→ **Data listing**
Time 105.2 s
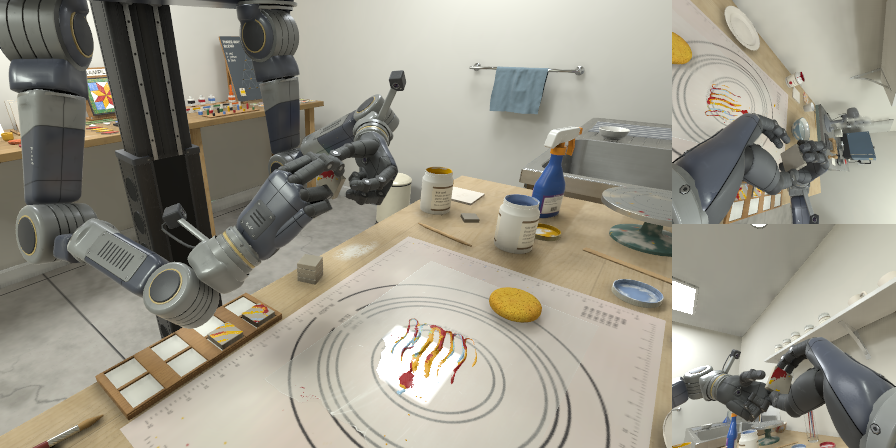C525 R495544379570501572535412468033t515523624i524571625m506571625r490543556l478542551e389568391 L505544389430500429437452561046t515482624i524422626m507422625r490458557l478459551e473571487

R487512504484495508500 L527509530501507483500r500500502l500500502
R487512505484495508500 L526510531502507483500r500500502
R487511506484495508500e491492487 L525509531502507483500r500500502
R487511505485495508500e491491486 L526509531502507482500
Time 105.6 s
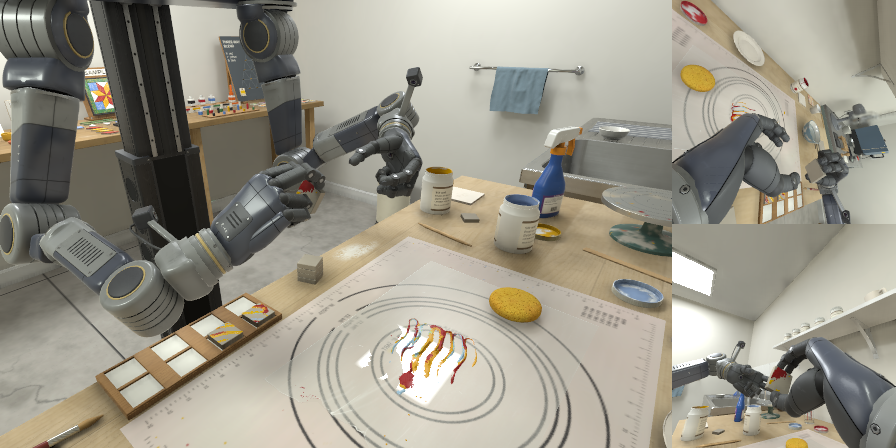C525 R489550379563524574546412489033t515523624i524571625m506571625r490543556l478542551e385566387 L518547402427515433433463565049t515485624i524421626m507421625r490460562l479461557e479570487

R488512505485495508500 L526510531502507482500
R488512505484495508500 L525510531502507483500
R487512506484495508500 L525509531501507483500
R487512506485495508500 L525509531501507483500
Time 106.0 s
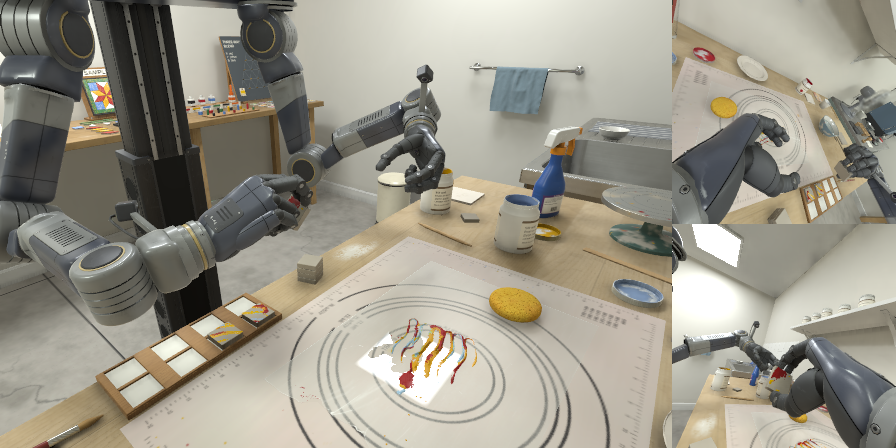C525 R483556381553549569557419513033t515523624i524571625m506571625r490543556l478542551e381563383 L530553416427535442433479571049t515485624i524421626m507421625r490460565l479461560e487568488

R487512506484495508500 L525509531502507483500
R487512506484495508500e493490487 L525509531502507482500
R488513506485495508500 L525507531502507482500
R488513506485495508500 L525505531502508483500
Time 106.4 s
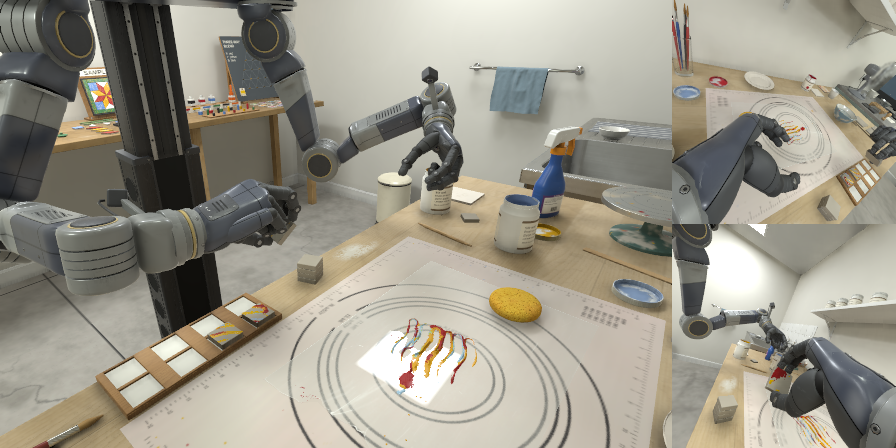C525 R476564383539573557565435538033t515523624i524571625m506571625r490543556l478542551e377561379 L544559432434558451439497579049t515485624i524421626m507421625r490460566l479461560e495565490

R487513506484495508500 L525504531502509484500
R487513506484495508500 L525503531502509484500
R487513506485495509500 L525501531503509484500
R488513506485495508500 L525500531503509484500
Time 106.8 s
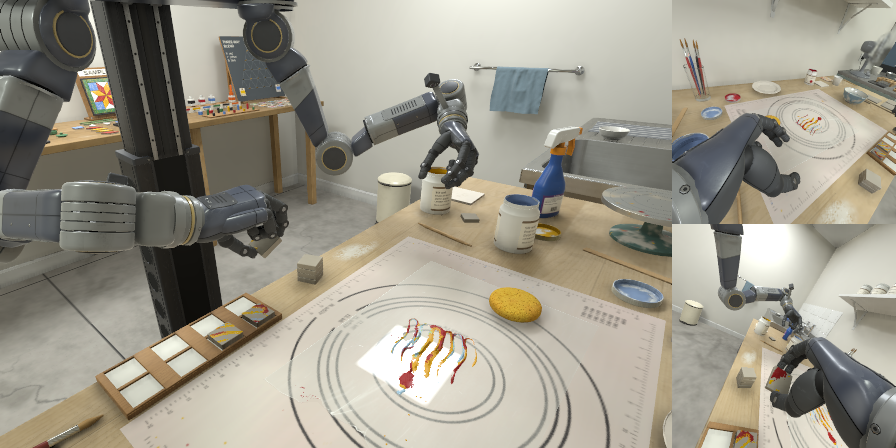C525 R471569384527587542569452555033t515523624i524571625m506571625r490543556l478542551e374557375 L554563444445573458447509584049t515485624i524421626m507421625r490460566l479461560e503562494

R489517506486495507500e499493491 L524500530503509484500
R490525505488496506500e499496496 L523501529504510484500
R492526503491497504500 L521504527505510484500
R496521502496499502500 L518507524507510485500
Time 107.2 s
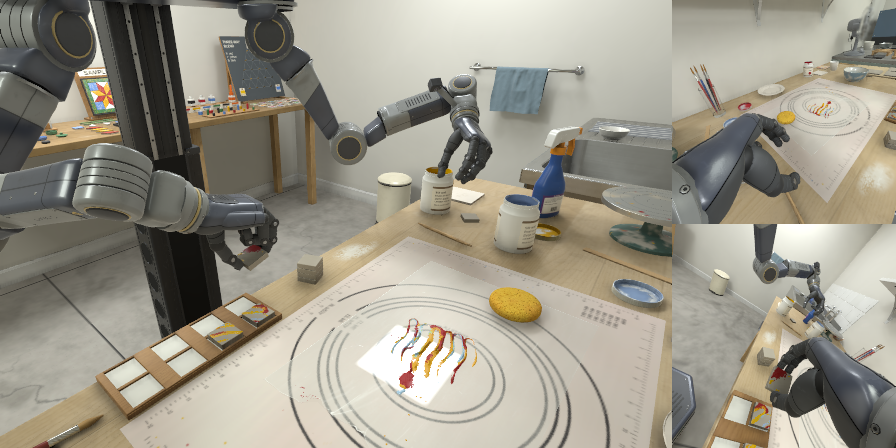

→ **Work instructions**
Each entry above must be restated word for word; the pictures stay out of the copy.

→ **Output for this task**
Time 105.2 s
C525 R495544379570501572535412468033t515523624i524571625m506571625r490543556l478542551e389568391 L505544389430500429437452561046t515482624i524422626m507422625r490458557l478459551e473571487

R487512504484495508500 L527509530501507483500r500500502l500500502
R487512505484495508500 L526510531502507483500r500500502
R487511506484495508500e491492487 L525509531502507483500r500500502
R487511505485495508500e491491486 L526509531502507482500
Time 105.6 s
C525 R489550379563524574546412489033t515523624i524571625m506571625r490543556l478542551e385566387 L518547402427515433433463565049t515485624i524421626m507421625r490460562l479461557e479570487

R488512505485495508500 L526510531502507482500
R488512505484495508500 L525510531502507483500
R487512506484495508500 L525509531501507483500
R487512506485495508500 L525509531501507483500
Time 106.0 s
C525 R483556381553549569557419513033t515523624i524571625m506571625r490543556l478542551e381563383 L530553416427535442433479571049t515485624i524421626m507421625r490460565l479461560e487568488

R487512506484495508500 L525509531502507483500
R487512506484495508500e493490487 L525509531502507482500
R488513506485495508500 L525507531502507482500
R488513506485495508500 L525505531502508483500
Time 106.4 s
C525 R476564383539573557565435538033t515523624i524571625m506571625r490543556l478542551e377561379 L544559432434558451439497579049t515485624i524421626m507421625r490460566l479461560e495565490

R487513506484495508500 L525504531502509484500
R487513506484495508500 L525503531502509484500
R487513506485495509500 L525501531503509484500
R488513506485495508500 L525500531503509484500
Time 106.8 s
C525 R471569384527587542569452555033t515523624i524571625m506571625r490543556l478542551e374557375 L554563444445573458447509584049t515485624i524421626m507421625r490460566l479461560e503562494

R489517506486495507500e499493491 L524500530503509484500
R490525505488496506500e499496496 L523501529504510484500
R492526503491497504500 L521504527505510484500
R496521502496499502500 L518507524507510485500
Time 107.2 s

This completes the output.